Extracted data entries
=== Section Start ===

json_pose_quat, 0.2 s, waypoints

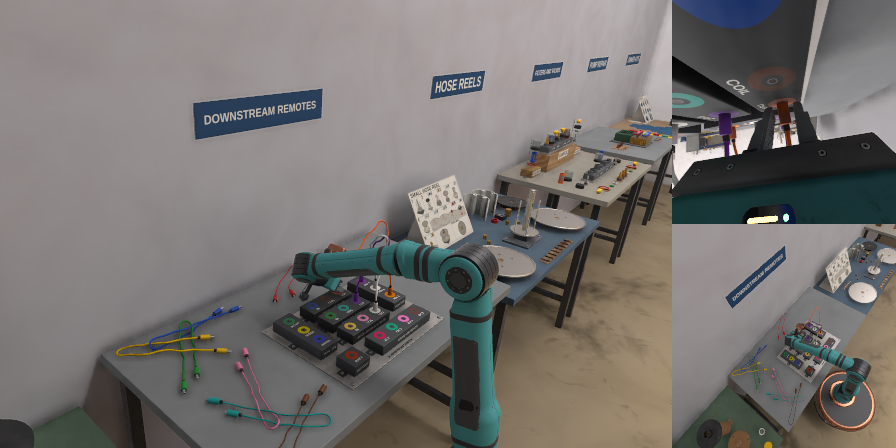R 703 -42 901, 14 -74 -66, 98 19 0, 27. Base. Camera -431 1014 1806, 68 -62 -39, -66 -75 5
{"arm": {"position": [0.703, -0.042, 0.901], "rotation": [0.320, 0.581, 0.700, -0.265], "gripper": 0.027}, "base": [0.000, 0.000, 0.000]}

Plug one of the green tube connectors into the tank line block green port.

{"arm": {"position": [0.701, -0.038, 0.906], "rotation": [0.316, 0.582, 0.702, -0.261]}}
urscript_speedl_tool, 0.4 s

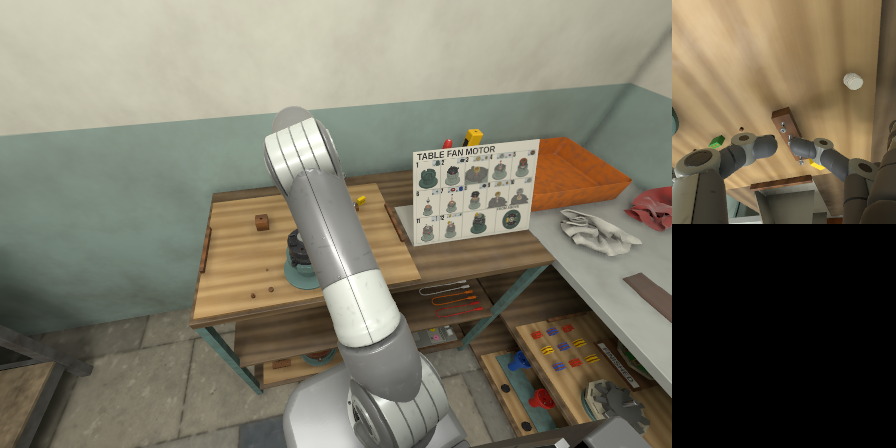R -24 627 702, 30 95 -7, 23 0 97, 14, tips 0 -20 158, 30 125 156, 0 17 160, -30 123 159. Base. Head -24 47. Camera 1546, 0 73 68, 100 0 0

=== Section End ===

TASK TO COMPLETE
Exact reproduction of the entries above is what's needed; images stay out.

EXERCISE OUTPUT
json_pose_quat, 0.2 s, waypoints

R 703 -42 901, 14 -74 -66, 98 19 0, 27. Base. Camera -431 1014 1806, 68 -62 -39, -66 -75 5
{"arm": {"position": [0.703, -0.042, 0.901], "rotation": [0.320, 0.581, 0.700, -0.265], "gripper": 0.027}, "base": [0.000, 0.000, 0.000]}

Plug one of the green tube connectors into the tank line block green port.

{"arm": {"position": [0.701, -0.038, 0.906], "rotation": [0.316, 0.582, 0.702, -0.261]}}
urscript_speedl_tool, 0.4 s

R -24 627 702, 30 95 -7, 23 0 97, 14, tips 0 -20 158, 30 125 156, 0 17 160, -30 123 159. Base. Head -24 47. Camera 1546, 0 73 68, 100 0 0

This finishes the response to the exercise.